Share your dilemmas and get honest opinions from other Mumsnetters.

...to want to mix more with people from different backgrounds and cultures?

59 replies

HugoTheHippo · 20/02/2014 11:42

We live in a pretty multi-cultural South London suburb which I have been getting to know fairly well as I'm on maternity leave with DD1. I have met quite a few other new mums and DH and I have both made new friends in the area, but through no specific intention of ours we have found that we spend our time almost exclusively with other middle-class white British families.

Lovely as they are, AIBU to find this a bit limiting and wish I could broaden my social circle/experience?

DH and I are starting to talk about nursery for DD and its got me thinking as we want her to grow up broad-minded, but the one we like is mostly full of middle-class white kids! Should I be more pro-active in tackling it, or should I just get over it and accept that's just the way things go?

OP posts:
minipie · 20/02/2014 15:31

I'm with Foxes, I'm not sure why there is a need to seek out other backgrounds and cultures if it hasn't happened naturally?

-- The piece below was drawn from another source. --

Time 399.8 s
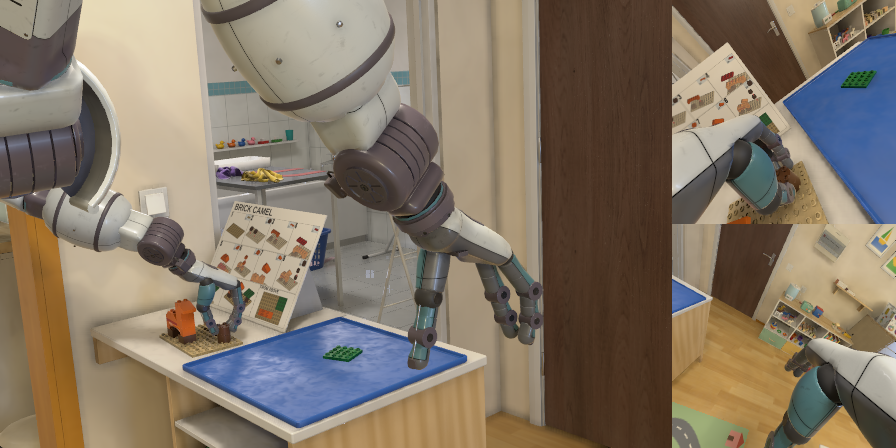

I wonder if anyone who is part of one of London's ethnic minority communities ever thinks "Hmm, I need to seek out more MC white people for diversity" I suspect not Grin

SamG76 · 20/02/2014 15:36

Minipie - I don't think that's right. We're Jewish and are very keen to send our DC's to camps, half term activities, etc to meet other kids from outside the community.

SeaSickSal · 20/02/2014 15:37

For fucks sake. This thread is so bloody patronizing and racist.

You should make friends with people because they're nice and you get on. Not on the basis of their race.

This 'vacancy for brown friends' shit is dreadful, utterly patronizing and high handed.

OP you obviously class people by their race and that's the little box you put them in.

CailinDana · 20/02/2014 15:50

I can see why the OP seeks out people from other ethnicities. I enjoy doing that because I love hearing people's life stories and I'm particularly interested in people who've clearly had a different life experience to me. I'm from a very homogenous Catholic background so even my Methodist friend is exciting! I worked in school where many of the children and staff were first and second generation Indians, Pakistanis and Africans. I really enjoyed tasting the food they brought in and was particularly fascinated by their experiences of and opinions on arranged marriage.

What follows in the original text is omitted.